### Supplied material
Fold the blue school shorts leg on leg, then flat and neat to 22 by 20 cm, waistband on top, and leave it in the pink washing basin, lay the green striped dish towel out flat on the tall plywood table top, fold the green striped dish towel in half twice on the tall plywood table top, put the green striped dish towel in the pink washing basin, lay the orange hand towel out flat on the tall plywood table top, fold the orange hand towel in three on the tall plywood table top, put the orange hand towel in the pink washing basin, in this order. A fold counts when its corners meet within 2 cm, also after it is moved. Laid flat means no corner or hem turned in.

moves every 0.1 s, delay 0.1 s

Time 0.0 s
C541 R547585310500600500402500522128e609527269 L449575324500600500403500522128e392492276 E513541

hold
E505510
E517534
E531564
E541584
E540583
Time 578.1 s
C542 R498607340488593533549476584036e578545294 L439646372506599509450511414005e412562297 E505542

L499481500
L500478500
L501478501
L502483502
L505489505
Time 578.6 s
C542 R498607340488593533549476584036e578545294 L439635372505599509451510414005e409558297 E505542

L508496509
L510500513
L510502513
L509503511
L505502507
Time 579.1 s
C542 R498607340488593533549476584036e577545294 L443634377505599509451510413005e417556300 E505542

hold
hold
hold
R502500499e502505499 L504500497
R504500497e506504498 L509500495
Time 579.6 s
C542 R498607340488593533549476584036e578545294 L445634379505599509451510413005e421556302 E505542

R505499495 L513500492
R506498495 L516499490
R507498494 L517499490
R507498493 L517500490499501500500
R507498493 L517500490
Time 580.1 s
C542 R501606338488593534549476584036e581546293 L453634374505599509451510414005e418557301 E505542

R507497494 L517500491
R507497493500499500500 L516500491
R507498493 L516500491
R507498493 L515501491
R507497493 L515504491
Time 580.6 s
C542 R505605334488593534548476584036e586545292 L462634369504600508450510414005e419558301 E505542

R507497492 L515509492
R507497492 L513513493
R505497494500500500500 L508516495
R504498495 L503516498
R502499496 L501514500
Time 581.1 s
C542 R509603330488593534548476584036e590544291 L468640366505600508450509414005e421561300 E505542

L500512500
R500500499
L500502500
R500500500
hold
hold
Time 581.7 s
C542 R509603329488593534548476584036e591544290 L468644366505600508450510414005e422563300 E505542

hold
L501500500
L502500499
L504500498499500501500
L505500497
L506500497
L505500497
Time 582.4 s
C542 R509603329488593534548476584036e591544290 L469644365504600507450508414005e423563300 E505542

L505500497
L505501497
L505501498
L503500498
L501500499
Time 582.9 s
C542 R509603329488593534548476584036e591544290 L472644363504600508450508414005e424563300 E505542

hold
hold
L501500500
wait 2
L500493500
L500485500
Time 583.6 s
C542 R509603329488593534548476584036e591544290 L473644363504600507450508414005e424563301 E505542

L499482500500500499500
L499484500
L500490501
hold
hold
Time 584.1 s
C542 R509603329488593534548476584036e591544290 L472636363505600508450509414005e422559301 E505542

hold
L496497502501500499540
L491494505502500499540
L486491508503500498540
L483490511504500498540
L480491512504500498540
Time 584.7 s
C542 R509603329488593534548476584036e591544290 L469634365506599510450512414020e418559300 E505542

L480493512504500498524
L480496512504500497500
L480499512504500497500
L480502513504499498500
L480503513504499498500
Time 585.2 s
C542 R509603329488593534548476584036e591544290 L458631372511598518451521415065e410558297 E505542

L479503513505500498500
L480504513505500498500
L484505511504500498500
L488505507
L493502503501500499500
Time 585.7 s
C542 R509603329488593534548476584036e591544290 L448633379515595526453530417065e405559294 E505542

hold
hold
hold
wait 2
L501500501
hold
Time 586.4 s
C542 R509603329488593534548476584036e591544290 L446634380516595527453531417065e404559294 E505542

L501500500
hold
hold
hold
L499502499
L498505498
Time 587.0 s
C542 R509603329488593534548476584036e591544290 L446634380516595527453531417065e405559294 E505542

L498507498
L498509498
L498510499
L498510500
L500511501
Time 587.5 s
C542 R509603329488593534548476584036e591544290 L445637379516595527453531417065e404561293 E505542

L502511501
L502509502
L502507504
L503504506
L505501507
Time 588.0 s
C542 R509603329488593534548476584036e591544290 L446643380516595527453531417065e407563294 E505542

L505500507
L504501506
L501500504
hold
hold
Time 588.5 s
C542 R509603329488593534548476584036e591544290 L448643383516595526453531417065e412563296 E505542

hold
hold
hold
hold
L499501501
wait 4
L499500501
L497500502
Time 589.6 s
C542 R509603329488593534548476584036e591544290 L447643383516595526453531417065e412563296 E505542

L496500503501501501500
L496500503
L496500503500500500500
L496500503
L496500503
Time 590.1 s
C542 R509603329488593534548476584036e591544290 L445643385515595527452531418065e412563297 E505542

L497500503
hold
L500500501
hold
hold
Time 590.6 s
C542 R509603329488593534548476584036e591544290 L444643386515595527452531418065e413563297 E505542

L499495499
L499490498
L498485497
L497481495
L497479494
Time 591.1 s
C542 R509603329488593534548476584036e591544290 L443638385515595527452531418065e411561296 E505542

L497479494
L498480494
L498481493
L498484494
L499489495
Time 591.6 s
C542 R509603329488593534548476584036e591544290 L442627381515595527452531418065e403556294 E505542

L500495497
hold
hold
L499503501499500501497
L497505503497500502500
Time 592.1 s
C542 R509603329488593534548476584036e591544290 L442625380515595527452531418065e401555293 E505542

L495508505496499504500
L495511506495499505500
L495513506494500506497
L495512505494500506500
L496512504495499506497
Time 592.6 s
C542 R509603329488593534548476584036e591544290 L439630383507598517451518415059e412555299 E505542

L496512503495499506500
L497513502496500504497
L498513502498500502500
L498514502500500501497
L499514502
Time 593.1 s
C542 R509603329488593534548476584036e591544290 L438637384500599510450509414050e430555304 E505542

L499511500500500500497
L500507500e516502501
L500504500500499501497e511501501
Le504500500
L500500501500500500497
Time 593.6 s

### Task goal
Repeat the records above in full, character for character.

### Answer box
Fold the blue school shorts leg on leg, then flat and neat to 22 by 20 cm, waistband on top, and leave it in the pink washing basin, lay the green striped dish towel out flat on the tall plywood table top, fold the green striped dish towel in half twice on the tall plywood table top, put the green striped dish towel in the pink washing basin, lay the orange hand towel out flat on the tall plywood table top, fold the orange hand towel in three on the tall plywood table top, put the orange hand towel in the pink washing basin, in this order. A fold counts when its corners meet within 2 cm, also after it is moved. Laid flat means no corner or hem turned in.

moves every 0.1 s, delay 0.1 s

Time 0.0 s
C541 R547585310500600500402500522128e609527269 L449575324500600500403500522128e392492276 E513541

hold
E505510
E517534
E531564
E541584
E540583
Time 578.1 s
C542 R498607340488593533549476584036e578545294 L439646372506599509450511414005e412562297 E505542

L499481500
L500478500
L501478501
L502483502
L505489505
Time 578.6 s
C542 R498607340488593533549476584036e578545294 L439635372505599509451510414005e409558297 E505542

L508496509
L510500513
L510502513
L509503511
L505502507
Time 579.1 s
C542 R498607340488593533549476584036e577545294 L443634377505599509451510413005e417556300 E505542

hold
hold
hold
R502500499e502505499 L504500497
R504500497e506504498 L509500495
Time 579.6 s
C542 R498607340488593533549476584036e578545294 L445634379505599509451510413005e421556302 E505542

R505499495 L513500492
R506498495 L516499490
R507498494 L517499490
R507498493 L517500490499501500500
R507498493 L517500490
Time 580.1 s
C542 R501606338488593534549476584036e581546293 L453634374505599509451510414005e418557301 E505542

R507497494 L517500491
R507497493500499500500 L516500491
R507498493 L516500491
R507498493 L515501491
R507497493 L515504491
Time 580.6 s
C542 R505605334488593534548476584036e586545292 L462634369504600508450510414005e419558301 E505542

R507497492 L515509492
R507497492 L513513493
R505497494500500500500 L508516495
R504498495 L503516498
R502499496 L501514500
Time 581.1 s
C542 R509603330488593534548476584036e590544291 L468640366505600508450509414005e421561300 E505542

L500512500
R500500499
L500502500
R500500500
hold
hold
Time 581.7 s
C542 R509603329488593534548476584036e591544290 L468644366505600508450510414005e422563300 E505542

hold
L501500500
L502500499
L504500498499500501500
L505500497
L506500497
L505500497
Time 582.4 s
C542 R509603329488593534548476584036e591544290 L469644365504600507450508414005e423563300 E505542

L505500497
L505501497
L505501498
L503500498
L501500499
Time 582.9 s
C542 R509603329488593534548476584036e591544290 L472644363504600508450508414005e424563300 E505542

hold
hold
L501500500
wait 2
L500493500
L500485500
Time 583.6 s
C542 R509603329488593534548476584036e591544290 L473644363504600507450508414005e424563301 E505542

L499482500500500499500
L499484500
L500490501
hold
hold
Time 584.1 s
C542 R509603329488593534548476584036e591544290 L472636363505600508450509414005e422559301 E505542

hold
L496497502501500499540
L491494505502500499540
L486491508503500498540
L483490511504500498540
L480491512504500498540
Time 584.7 s
C542 R509603329488593534548476584036e591544290 L469634365506599510450512414020e418559300 E505542

L480493512504500498524
L480496512504500497500
L480499512504500497500
L480502513504499498500
L480503513504499498500
Time 585.2 s
C542 R509603329488593534548476584036e591544290 L458631372511598518451521415065e410558297 E505542

L479503513505500498500
L480504513505500498500
L484505511504500498500
L488505507
L493502503501500499500
Time 585.7 s
C542 R509603329488593534548476584036e591544290 L448633379515595526453530417065e405559294 E505542

hold
hold
hold
wait 2
L501500501
hold
Time 586.4 s
C542 R509603329488593534548476584036e591544290 L446634380516595527453531417065e404559294 E505542

L501500500
hold
hold
hold
L499502499
L498505498
Time 587.0 s
C542 R509603329488593534548476584036e591544290 L446634380516595527453531417065e405559294 E505542

L498507498
L498509498
L498510499
L498510500
L500511501
Time 587.5 s
C542 R509603329488593534548476584036e591544290 L445637379516595527453531417065e404561293 E505542

L502511501
L502509502
L502507504
L503504506
L505501507
Time 588.0 s
C542 R509603329488593534548476584036e591544290 L446643380516595527453531417065e407563294 E505542

L505500507
L504501506
L501500504
hold
hold
Time 588.5 s
C542 R509603329488593534548476584036e591544290 L448643383516595526453531417065e412563296 E505542

hold
hold
hold
hold
L499501501
wait 4
L499500501
L497500502
Time 589.6 s
C542 R509603329488593534548476584036e591544290 L447643383516595526453531417065e412563296 E505542

L496500503501501501500
L496500503
L496500503500500500500
L496500503
L496500503
Time 590.1 s
C542 R509603329488593534548476584036e591544290 L445643385515595527452531418065e412563297 E505542

L497500503
hold
L500500501
hold
hold
Time 590.6 s
C542 R509603329488593534548476584036e591544290 L444643386515595527452531418065e413563297 E505542

L499495499
L499490498
L498485497
L497481495
L497479494
Time 591.1 s
C542 R509603329488593534548476584036e591544290 L443638385515595527452531418065e411561296 E505542

L497479494
L498480494
L498481493
L498484494
L499489495
Time 591.6 s
C542 R509603329488593534548476584036e591544290 L442627381515595527452531418065e403556294 E505542

L500495497
hold
hold
L499503501499500501497
L497505503497500502500
Time 592.1 s
C542 R509603329488593534548476584036e591544290 L442625380515595527452531418065e401555293 E505542

L495508505496499504500
L495511506495499505500
L495513506494500506497
L495512505494500506500
L496512504495499506497
Time 592.6 s
C542 R509603329488593534548476584036e591544290 L439630383507598517451518415059e412555299 E505542

L496512503495499506500
L497513502496500504497
L498513502498500502500
L498514502500500501497
L499514502
Time 593.1 s
C542 R509603329488593534548476584036e591544290 L438637384500599510450509414050e430555304 E505542

L499511500500500500497
L500507500e516502501
L500504500500499501497e511501501
Le504500500
L500500501500500500497
Time 593.6 s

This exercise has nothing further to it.